Library specific commands are those commands that are used during an audio playback. For example, “jump to the word ‘shoe’,” or “go to the first chapter,” are commands that enable one to navigate the audio file(s). Such commands may be used to navigate within a specific audio file or may be used to navigate between linked audio files within a library (which will be explained further below).

Library Identification System

A Library is a set of audio files that the VDLN system will interact with, termed the operating library. Upon initial use, an operating library is created and/or accessed. The operating library may contain one or more audio files that are related, not related, or both. The operating library is dynamic in that files may be added or deleted from the operating library depending on the operation. For example, the system may begin with a known operating library, for example, a set of podcasts selected by the system or user. However, the user may perform a search which results in additional podcasts added to the operating library that were not previously identified by the system. Conversely, a search may be conducted that limits the operating library in subsequent operations, e.g., a search within the operating library that limits the results to ten results. Through the use of the command system, a user may dynamically build and/or navigate the libraries.
The library identification system includes a search sub-system that determines any additional files or libraries (i.e., a set of files with a common attribute) to add to the operating library before any other operations are conducted. First, audio files in the search results are converted to text so that further operations may be performed on the files. Once converted, the process may include various algorithms to include or discard certain search results. Unlike written search results that may appear as a readable list on a device, for example, a web page, or a list on a display for a phone, longer lists of spoken results are difficult for a user to remember. Based on the desired application, the library identification system will only return a subset of files for further operation. For example, the operation may only return the top three results of a search. As another example, a particular operation may require ordering the results, for example, by frequency or other type of measures. Once the search has been conducted according to the desired algorithm, the search results are dynamically tagged with search terms and made available for further operations.
The library identification system optionally includes a synonym expansion sub-system that may be employed to enable the expansion of a search based on synonyms or fuzzy searching. Various known methods for synonym expansion or fuzzy searching may be used that are suitable to the desired application.

Storage System

The VDLN system includes a storage system that comprises any hardware and/or software suitably configured to collect, store, and manage data, files, libraries, and user information for use in the system. In general, the storage system is implemented as a combination of hardware and application software configured to store, upload, download, or delete content.
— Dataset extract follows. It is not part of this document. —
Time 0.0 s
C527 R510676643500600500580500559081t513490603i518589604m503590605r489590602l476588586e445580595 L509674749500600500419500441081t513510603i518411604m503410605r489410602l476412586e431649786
In an exemplary embodiment, the storage system includes a synonym database, an internal files database, an external files database, and a user database.
The Synonym Database stores data to enable the functionality to expand user searches using synonym rings based on search terms, for example, as described in the search sub-system and synonym expansion sub-system.
The Internal Files Database stores audio files that relate to a particular library that a user is interacting within the system. For example, if a user submits a query related to a brand of shoes, the internal files database will contain other audio files relevant to the brand of the shoe. Relatedly, the External Files Database stores audio files from a source that is “external” to the instant user interaction. For example, in the branded shoe query above, the external files database will store information regarding branded shoes from other brands that were not queried.
The User Database stores a history of user interactions, timestamp information, and other user information (e.g., name, email, etc.) collected by the Assistant or other parts of the system.
The type of content that may be uploaded is unlimited. However, typical content to upload are audio files. Other content such as emails, web pages, Internet bookmarks, text messages, articles, text, word processing, spreadsheet, or presentation documents, Portable Document Files, visual media such as pictures, video, and the like are included in the type of content that may be utilized. The file formats include articles, text, word processing, spreadsheet, or presentation documents, Portable Document Files, visual media such as pictures, video, and the like. File formats include .doc (Microsoft Word), .xls (Microsoft Excel), .ppt (Microsoft Powerpoint), .pdf, EPub, .rtf (Rich Text Form), .bmp, .jpg, .jpeg, .gif, .png, .tiff, .msg, .eml, .mp3, .mp4, .m4v and the like.
The VDLN system includes a Tracking System configured to track a user's “path” through various files in a given session. Voice commands are captured as a user speaks to the system at particular points within a particular audio file. If the audio file contains a branch, the voice command is captured. Some voice commands are not available at all points in the file or throughout the system. If an utterance is captured at a pre-determined location in an audio file for which the command is available, the voice command that corresponds to the utterance is identified and processed. For example, if a user is listening to a podcast and issues a command in the middle of the podcast to “tell me more about X,” a query will be issued, and a result will be returned regarding the “tell me more” command. In this example, it may be another podcast that starts playing regarding the subject X. As that podcast is playing, the user may issue yet another similar command that returns yet another podcast. When the user no longer wants to listen to the third podcast, the user may issue a command such as “return me to the second podcast,” which will return the user to the point where the user issued the “third podcast” command. Alternatively, the user may issue the command “return me back to the first podcast,” and the user will be returned to the departure point in the first podcast directly from the third podcast.
The VDLN system is also configured to enable a user to tag portions of audio files, including specific words within the audio files. Such tags may be used later in search and navigation. For example, a user may issue a command “pause and tag these words” while listening to a podcast. The system will perform the tagging function and continue with the podcast.

Linking System

The VDLN system includes a linking system that enables linking multiple audio files together in a cohesive manner so that they may be easily navigated by the user. Moreover, the synonym expansion system may be used to identify terminus points for linking where the exact landing spot is unknown. Audio files related to a particular audio file may be linked according to a variety of attributes. Multiple link points may be identified in an audio file. The link points are then associated with other content such as audio files and/or locations within linked audio files. A cue is placed at the linking point within the first audio file, for example, a short audio tone, that alerts the user to the existence of a “link” to other related content. The user may then issue a command to the system to navigate to the second linked file. The user may return to the first file by speaking an appropriate command, for example, “return,” to cause the system to navigate to the first audio file link point. As an example, an author may have various audio files related to a particular field, such as health and nutrition. A user may be listening to a first audio file regarding nutritional needs of a running athlete. However, the author may also have created audio files related to health concerns of running. The author may create a link point in the first file that will alert the user at the appropriate location that there is a second audio file available on a related subject. The linking system will keep track of the path a user takes through the various link points so that a user can explore various audio files without losing their place in the original audio file.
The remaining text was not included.